They love to claim that he was arrested protecting his child from a “homosexual curriculum” in his kindergarten class. Here’s the real story:

In January 2005, Jacob Parker brought home a diversity book bag from his kindergarten. Included in the bag was books about other cultures and traditions, food recipes, and a book called Who’s in a Family. The illustrations included various family constructions: single parents, mom-dad-kids, grandparents, mixed-race families, and same-sex parents.

David Parker, his father, decided that young Jacob was entitled to ignorance of the existence of same-sex headed families. He set out to change school policy so that his child not be exposed to that fact. He extended his demands to include any discussion of same-sex parenting, regardless of the context or setting – including any conversations of children of gay or lesbian parents.

Because the school district has a large number of same-sex families, many with children attending the school, the administration deemed Parker’s request to be nearly impossible.

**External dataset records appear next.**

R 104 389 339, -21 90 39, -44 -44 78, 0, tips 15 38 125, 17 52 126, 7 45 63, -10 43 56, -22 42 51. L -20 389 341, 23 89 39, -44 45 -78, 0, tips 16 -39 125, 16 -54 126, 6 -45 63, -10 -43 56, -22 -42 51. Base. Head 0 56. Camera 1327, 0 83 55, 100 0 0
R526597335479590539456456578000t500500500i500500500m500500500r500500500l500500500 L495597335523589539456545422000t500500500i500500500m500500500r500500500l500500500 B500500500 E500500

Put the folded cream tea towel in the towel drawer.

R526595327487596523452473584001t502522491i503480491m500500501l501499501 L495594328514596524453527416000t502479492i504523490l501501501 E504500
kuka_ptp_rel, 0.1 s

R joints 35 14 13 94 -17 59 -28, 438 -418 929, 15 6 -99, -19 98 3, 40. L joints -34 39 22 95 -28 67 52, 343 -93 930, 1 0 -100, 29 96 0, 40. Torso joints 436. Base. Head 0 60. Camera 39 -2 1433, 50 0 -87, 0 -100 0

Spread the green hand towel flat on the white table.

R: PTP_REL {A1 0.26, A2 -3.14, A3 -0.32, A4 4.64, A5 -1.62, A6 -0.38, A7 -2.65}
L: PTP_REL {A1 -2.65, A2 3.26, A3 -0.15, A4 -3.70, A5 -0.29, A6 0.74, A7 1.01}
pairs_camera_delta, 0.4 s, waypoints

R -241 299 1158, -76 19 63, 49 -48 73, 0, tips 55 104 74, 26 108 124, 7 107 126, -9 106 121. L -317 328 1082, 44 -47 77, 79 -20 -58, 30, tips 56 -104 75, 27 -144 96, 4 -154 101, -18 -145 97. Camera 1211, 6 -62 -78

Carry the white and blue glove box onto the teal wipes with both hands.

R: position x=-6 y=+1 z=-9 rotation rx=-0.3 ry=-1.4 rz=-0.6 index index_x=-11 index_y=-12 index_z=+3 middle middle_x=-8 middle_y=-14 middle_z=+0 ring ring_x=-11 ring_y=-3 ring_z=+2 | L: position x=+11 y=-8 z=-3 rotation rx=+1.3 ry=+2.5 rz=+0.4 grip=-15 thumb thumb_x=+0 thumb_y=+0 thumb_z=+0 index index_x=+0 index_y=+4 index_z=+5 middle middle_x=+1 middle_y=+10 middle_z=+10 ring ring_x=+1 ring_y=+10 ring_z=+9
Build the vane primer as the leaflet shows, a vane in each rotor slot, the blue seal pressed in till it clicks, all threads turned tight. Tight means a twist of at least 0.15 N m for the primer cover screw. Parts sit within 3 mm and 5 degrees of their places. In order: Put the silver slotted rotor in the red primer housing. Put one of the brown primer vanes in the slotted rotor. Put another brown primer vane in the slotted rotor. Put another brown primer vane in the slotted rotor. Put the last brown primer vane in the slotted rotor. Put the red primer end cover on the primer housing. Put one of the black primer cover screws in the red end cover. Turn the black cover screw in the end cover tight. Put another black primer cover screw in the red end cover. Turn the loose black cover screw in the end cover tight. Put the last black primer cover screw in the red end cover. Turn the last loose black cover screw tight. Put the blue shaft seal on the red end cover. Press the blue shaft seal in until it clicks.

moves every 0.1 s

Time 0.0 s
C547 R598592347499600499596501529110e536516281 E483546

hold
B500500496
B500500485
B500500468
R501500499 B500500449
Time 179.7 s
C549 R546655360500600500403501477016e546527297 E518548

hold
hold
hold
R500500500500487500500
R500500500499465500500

This resulted in a string of emails and eventually Parker showed up in the administrative offices and refused to leave until his demands were met. At the end of the day, police were called and, when Parker refused the police requests to leave, he was arrested for trespassing.

Dr. Paul Ash, superintendent of Lexington Public Schools, said the school tried to be accommodating.

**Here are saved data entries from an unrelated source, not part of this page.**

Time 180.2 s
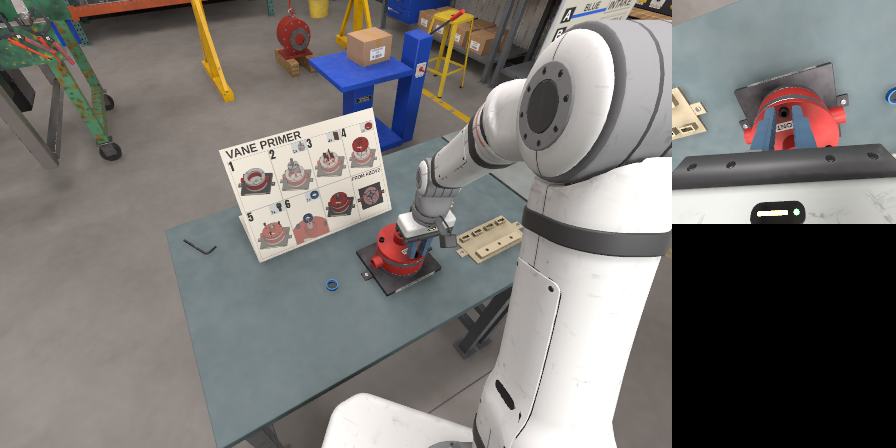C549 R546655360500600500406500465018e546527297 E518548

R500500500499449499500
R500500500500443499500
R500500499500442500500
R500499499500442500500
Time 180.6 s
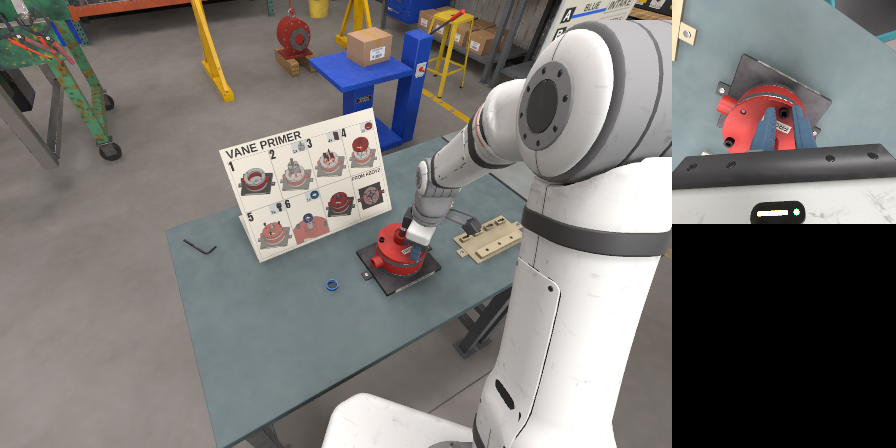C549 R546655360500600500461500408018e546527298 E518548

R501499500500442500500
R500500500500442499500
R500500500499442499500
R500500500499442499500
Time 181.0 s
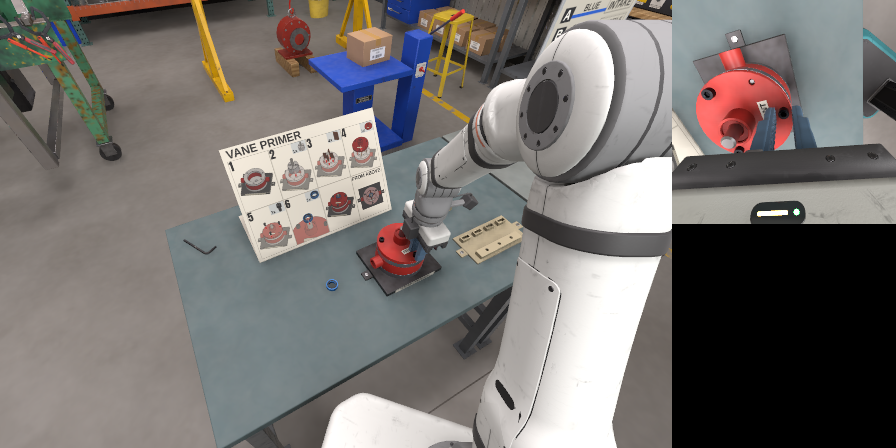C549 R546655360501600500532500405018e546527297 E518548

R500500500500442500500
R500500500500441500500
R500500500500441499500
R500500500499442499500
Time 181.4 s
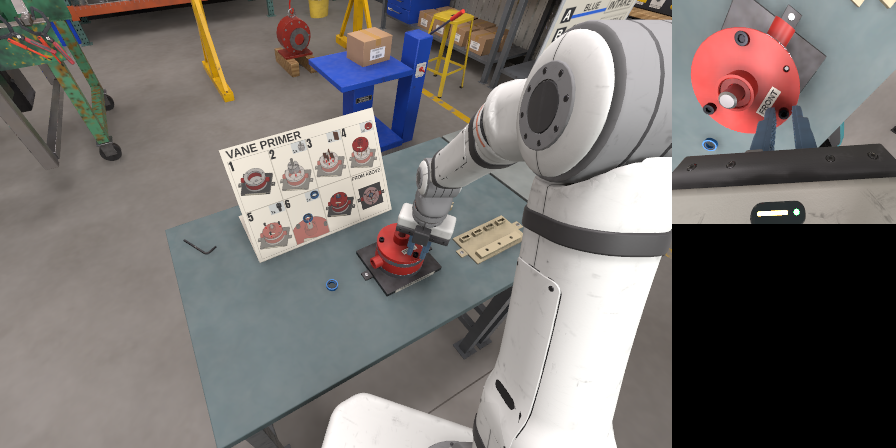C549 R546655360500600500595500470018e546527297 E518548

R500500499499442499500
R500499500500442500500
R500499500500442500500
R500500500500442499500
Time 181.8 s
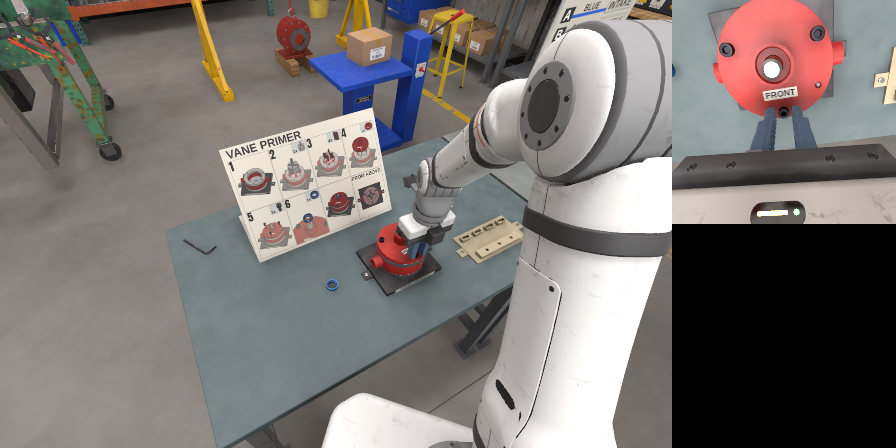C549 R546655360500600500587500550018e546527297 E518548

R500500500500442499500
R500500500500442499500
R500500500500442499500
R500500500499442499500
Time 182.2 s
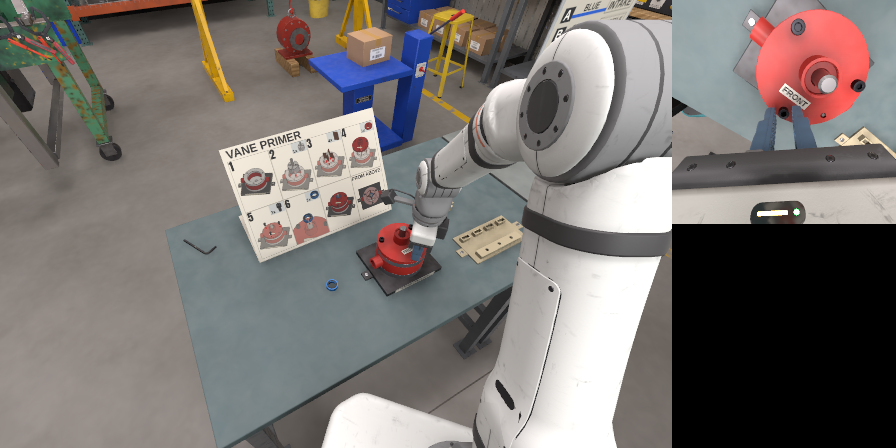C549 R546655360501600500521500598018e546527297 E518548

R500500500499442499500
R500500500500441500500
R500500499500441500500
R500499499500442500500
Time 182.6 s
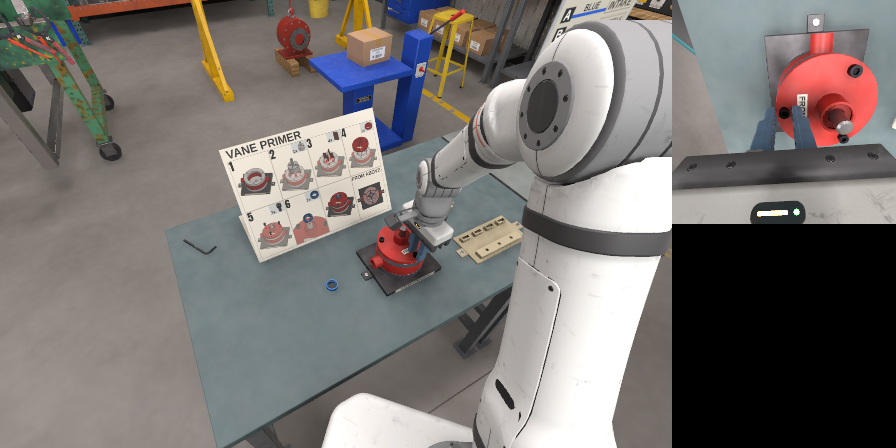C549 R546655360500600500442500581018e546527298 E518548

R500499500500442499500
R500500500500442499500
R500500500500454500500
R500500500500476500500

“The school department said, ‘Look, we’ll work with you, but we cannot assure you what a child is going to say and that we can immediately stop a discussion that you find objectionable,'” said Ash. “One of the central units in kindergarten is the discussion of families and we show families of all different types.” Ash says the discussions “ended up in an irreconcilable difference.”

In June 2006, the Parkers sued the school in federal court for civil right violations.

They were joined by the Joseph and Robin Wirthlin, parents of a second grader in the same district. On a day in which the school discussed marriage, a teacher read King and King, a book in which a prince doesn’t fall for a princess but for another prince instead. Although marriage laws in Massachusetts include same-sex couples, the Wirthlins believe that such marriages should be excluded from discussion about marriages in the classroom.

A few days after filing their suit, David Parker’s credibility came under question. He spread a story that his child, Jacob, was beaten by students for David Parker’s anti-gay stance and suggested that school teachers or the administration were behind the beating.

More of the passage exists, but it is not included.